Presenter: Jonathon Fanning, BSc, MBBS, PhD

An international registry of critically ill COVID-19 patients found acute stroke was infrequent, occurring in 2.2% of patients. Hemorrhagic, but not ischemic, stroke, was associated with significantly increased mortality.

COVID-19 has been implicated in neurological complications and associated with increased morbidity and mortality. Cerebrovascular complications are particularly concerning, with a frequency from 1-6% reported in SARS-CoV-2 positive patients. However, reports have generally been restricted to small patient populations and not specifically focused on the most critically ill patients requiring intensive care unit (ICU) care.

“Stroke has been a known serious complication of COVID-19, with some studies reporting a higher-than-expected occurrence, especially in young people. However, among the sickest of patients, those admitted to an ICU, our research found that stroke was not a common complication and that a stroke from a blood clot did not increase the risk of death,” said Jonathon Fanning, MBBS, PhD, of the University of Queensland in Brisbane, Australia.

The COVID-19 Critical Care Consortium, a global alliance of clinicians and scientists committed to using groundbreaking technology to identify the most effective treatments for the most critically ill patients in the COVID-19 pandemic, set out to determine the frequency, types, and outcomes of stroke occurring as a complication of COVID-19 requiring ICU admission. A prospective registry of COVID-19 patients admitted to ICUs in more than 370 international sites in 52 countries between January 1 and December 21, 2020, identified 2,699 adults, median age 53 years, with clinically suspected or laboratory confirmed active COVID-19 infection. Some 59 patients (2.2%) experienced acute stroke during their ICU stay: 19 patients (32%) ischemic, 27 patients (46%) hemorrhagic, and 13 patients (22%) unspecified. Two-thirds of the patients were men.
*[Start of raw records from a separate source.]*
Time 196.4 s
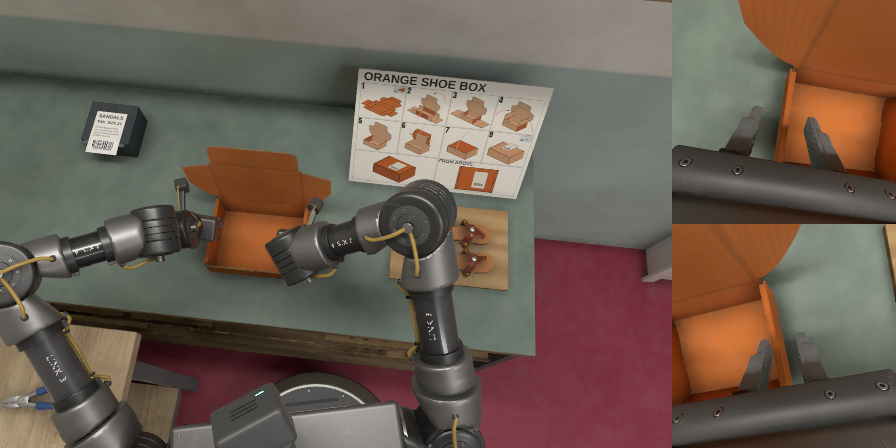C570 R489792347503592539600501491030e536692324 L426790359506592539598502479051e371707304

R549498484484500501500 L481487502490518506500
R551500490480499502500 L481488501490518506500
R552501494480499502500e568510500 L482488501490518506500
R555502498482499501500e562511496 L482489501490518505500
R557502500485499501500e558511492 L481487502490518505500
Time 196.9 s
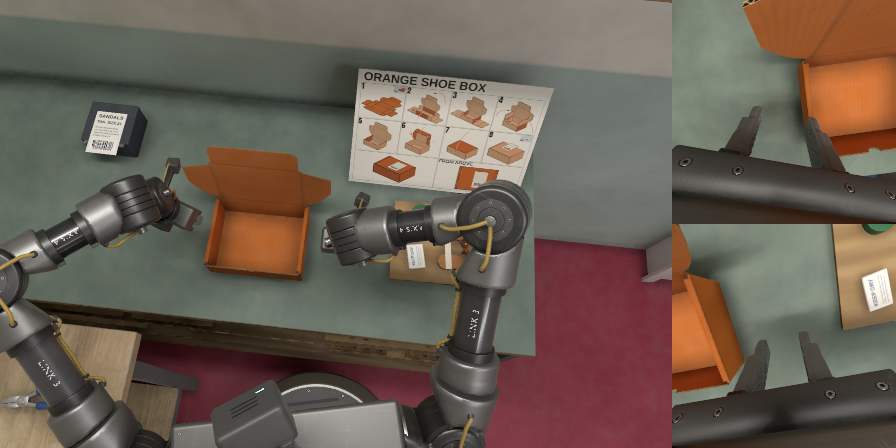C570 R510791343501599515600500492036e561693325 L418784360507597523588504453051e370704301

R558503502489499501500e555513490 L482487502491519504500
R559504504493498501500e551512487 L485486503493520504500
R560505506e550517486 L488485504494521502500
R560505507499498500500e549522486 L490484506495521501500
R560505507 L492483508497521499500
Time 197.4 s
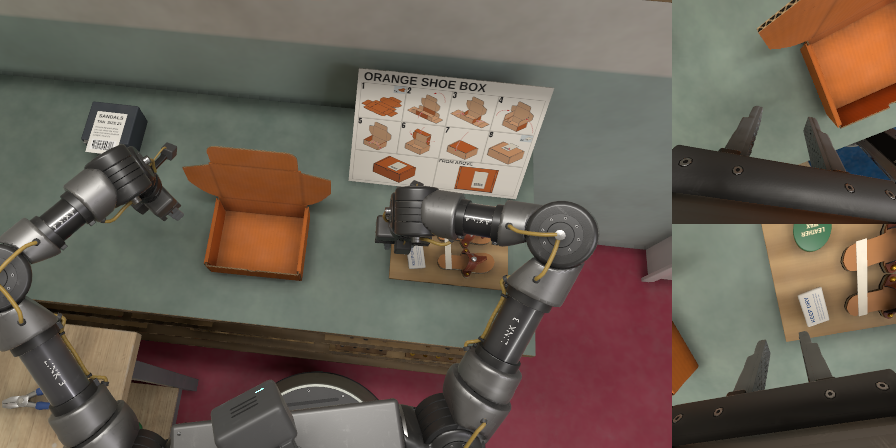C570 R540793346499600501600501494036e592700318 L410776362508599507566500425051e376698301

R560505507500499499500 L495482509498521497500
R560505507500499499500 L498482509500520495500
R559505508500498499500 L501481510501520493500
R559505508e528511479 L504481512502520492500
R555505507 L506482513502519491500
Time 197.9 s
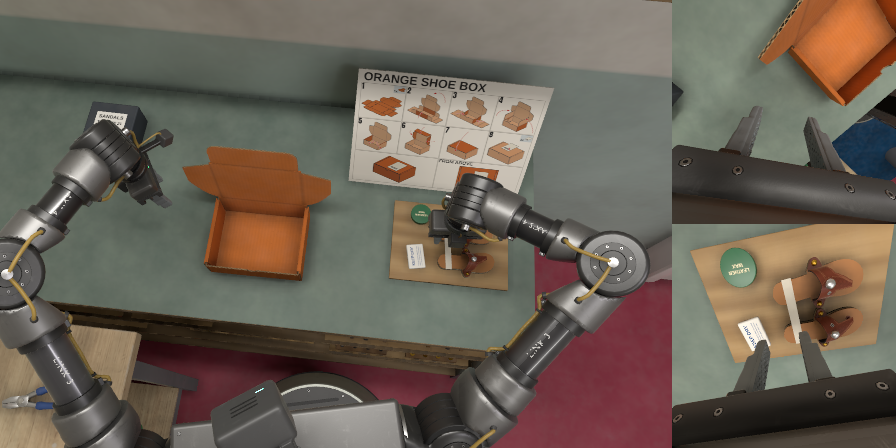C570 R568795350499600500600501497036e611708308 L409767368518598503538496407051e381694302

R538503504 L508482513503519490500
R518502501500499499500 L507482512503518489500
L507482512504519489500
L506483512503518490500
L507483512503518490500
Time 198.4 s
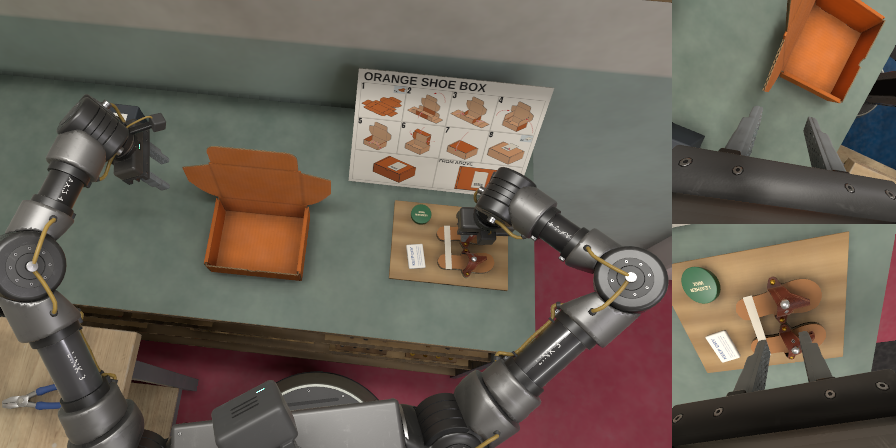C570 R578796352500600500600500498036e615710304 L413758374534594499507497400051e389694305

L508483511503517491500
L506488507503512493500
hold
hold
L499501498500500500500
A survival model using parametric Weibull regression demonstrated that the probability of having a stroke in the ICU was small, but gradually increased over time. Hemorrhagic stroke greatly increased the cumulative hazard of death (HR = 2.7; 95% Cl: 1.4, 5.3), while ischemic stroke did not (HR = 1.0; 95% Cl: 0.5, 2.4).
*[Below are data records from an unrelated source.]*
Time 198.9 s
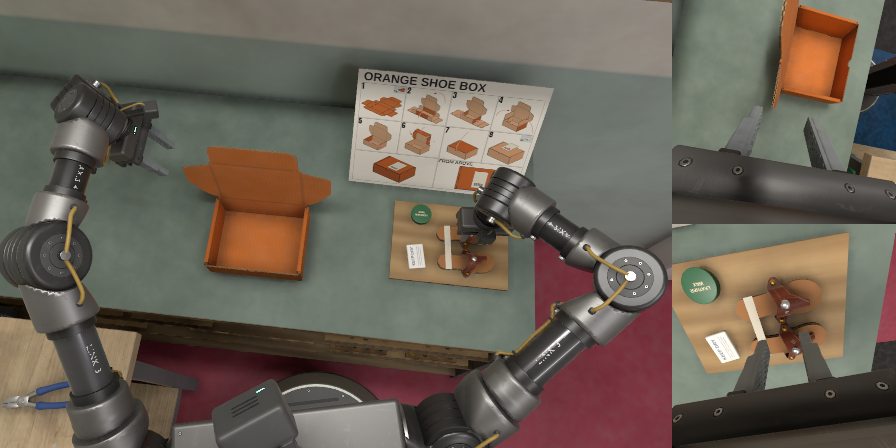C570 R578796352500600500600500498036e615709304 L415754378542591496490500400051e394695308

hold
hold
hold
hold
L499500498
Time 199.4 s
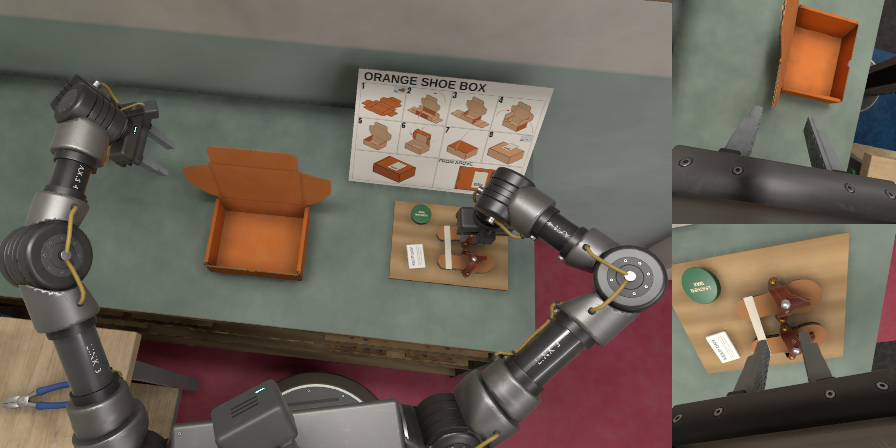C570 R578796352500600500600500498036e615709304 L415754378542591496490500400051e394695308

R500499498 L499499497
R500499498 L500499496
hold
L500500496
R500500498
Despite a high mortality (72%) in hemorrhagic stroke patients, stroke was the primary cause of death in only 15% of patients, with multi-organ failure the leading cause of death.

“For people with COVID-19 in intensive care, our large study found that stroke was not common, and it was infrequently the cause of death,” said Fanning. “Still, COVID-19 is a new disease and mutations have resulted in new variants, so it’s important to continue to study stroke in people with the disease. More importantly, while the proportion of those with a stroke may not be as high as we initially thought, the severity of the pandemic means the overall absolute number of patients around the world who will suffer a stroke and the ongoing implications of that for years to come, could create a major public health crisis.”
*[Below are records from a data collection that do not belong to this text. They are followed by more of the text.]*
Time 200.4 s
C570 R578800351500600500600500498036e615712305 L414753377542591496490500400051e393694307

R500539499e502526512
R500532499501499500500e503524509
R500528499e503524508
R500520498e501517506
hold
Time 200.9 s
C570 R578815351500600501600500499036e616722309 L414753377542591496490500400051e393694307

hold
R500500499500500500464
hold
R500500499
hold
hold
The study has several limitations. It was primarily retrospective, routine stroke surveillance globally is heterogeneous, and unspecified strokes limited the analysis of each subtype, said Fanning.

Link to abstract: Stroke complicating critically ill patients with SARS-CoV-2: Analysis of the COVID-19 Critical Care Consortium (CCCC) international, multicenter observational study

Jonathon Fanning, BSc, MBBS, PhD has nothing to disclose.